Anyway, again, it's all European, the whole right-left thing, more than it is American. Nice to be reminded of that.
posted by raysmj at 10:50 PM on April 9, 2001


Then there are all those books questioning modernity, such as The Great Gatsby, Walden, almost all of Faulkner, etc. But don't Faulker and Fitzgerald question individualism too?

Heh, from what I read of the movie article, I don't think you'd want to get that guy started on Thoreau. Tell me, does this or does this not sound like libertarian propaganda:

"I heartily accept the motto, 'That government is best which governs least,' and I should like to see it acted up to more rapidly and systematically... Government is at best but an expedient; but most governments are usually, and all governments are sometimes, inexpedient."

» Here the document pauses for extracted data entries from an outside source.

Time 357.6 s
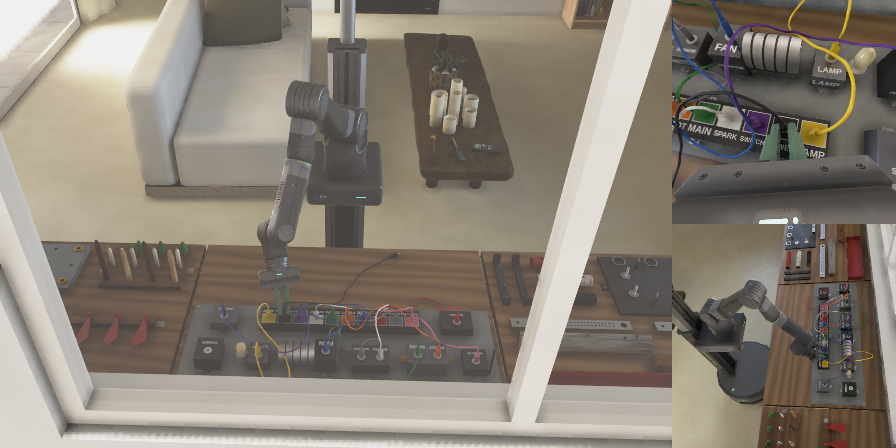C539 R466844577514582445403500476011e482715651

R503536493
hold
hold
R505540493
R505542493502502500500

Then add to that the whole tax evasion thing.
posted by dagnyscott at 7:26 AM on April 10, 2001


Or not digging charity. Which was maybe a smidgen more understandable in his day considering that one wanted to convert you simultaneously. Maybe I'm wrong about this. (Thoreau strikes me as having been just a bit of an a-hole.) But now Don Henley gets to go before Congress or whatever and rant about how fabulous he was and important to the environmental movement, and how Walden Pond needs protecting. Or at least he did a few years back.

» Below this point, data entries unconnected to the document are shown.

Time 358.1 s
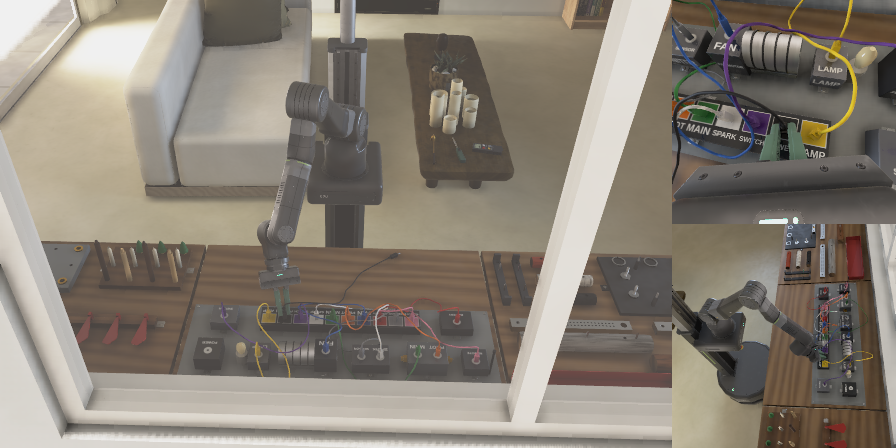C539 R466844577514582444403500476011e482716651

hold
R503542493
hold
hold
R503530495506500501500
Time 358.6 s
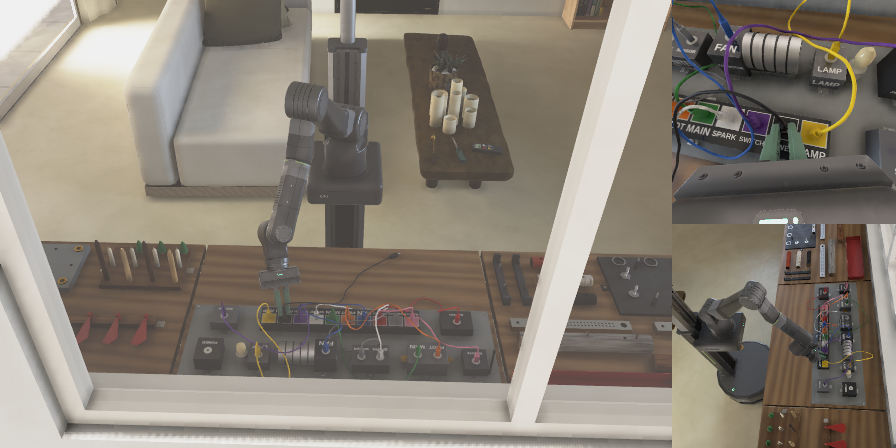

It has to be remembered, though, that the world didn't have large corporate bureaucracies in H.T.'s day. Or would being worried about the onslought of the conglomerates make one anti-modernity, and consequently still right wing in this critic's eyes? Maybe so, which only means we fight over a narrow stretch of ideological ground here in the U.S. Fine with me.
posted by raysmj at 7:52 AM on April 10, 2001


"[Fight Club] was in fact a hugely right-wing film . . . masquerading as the opposite."


Amen! The movie resonates with (many) viewers because it articulates an alienated state that they recognize (from experience). The movie provides a fantasy catharsis at the end, when the (spoiler alert) credit card HQs all get blown up, but not before it's distanced itself *completely* from its primary "revolutionary" character.


Er, its 'primary "revolutionary" character' is leading a facist organisation. I'm not sure how it's right-wing (or objectionable in any way) to distance themselves from that. The film is not 'right-wing' unless you consider any expression of alienation to be right-wing, to which I take great exception. America's libertarian, rightist, business oriented culture is the cause of the alienation in this film. 'Fight Club' was a critique of this culture, its deadening obsession with consumption and mind-numbing office work, and I'm pretty sure the right in this country is not real opposed to that stuff. It keeps them in business and in power. The main character went crazy from the suffocation of the culture, and it does powerfully represent something a lot of people in this country have felt on a lesser scale (most of the time). The movie's point wasn't that only psychotics go against the large corporations--I think you've got it reversed. The large corporations made him psychotic, and that's what really resonated about that film. At the same time, it was reacting against a certain 'immature' impulse that, for instance, a lot of so-called anarchists and 'leftist' kids have, which is to mindlessly destroy anything that they oppose. Just because it has a more balanced view of it, doesn't make it conservative by any stretch. That destructive impulse discredits legitimate opposition to the culture, and in fact is very illiberal, and hence the distancing from the destructive "revolutionary" character is simply a fortification of the film's rather subversive attitude. If it had gone along with the Project Mayhem idea to the end, the accusations of facism might have been justified, but it didn't. Yeah, it tried to have it both ways somewhat, but to take the plotline too literally in this sense is a mistake--the impact of the film is visceral. The libertarian, consumerist culture drove the narrator insane--and his insanity drove him to destructiveness, but his core self remained (and in the end, triumphed). I think this is an even more powerful indictment of mainstream culture, for it shows the culture, indirectly, destroying itself.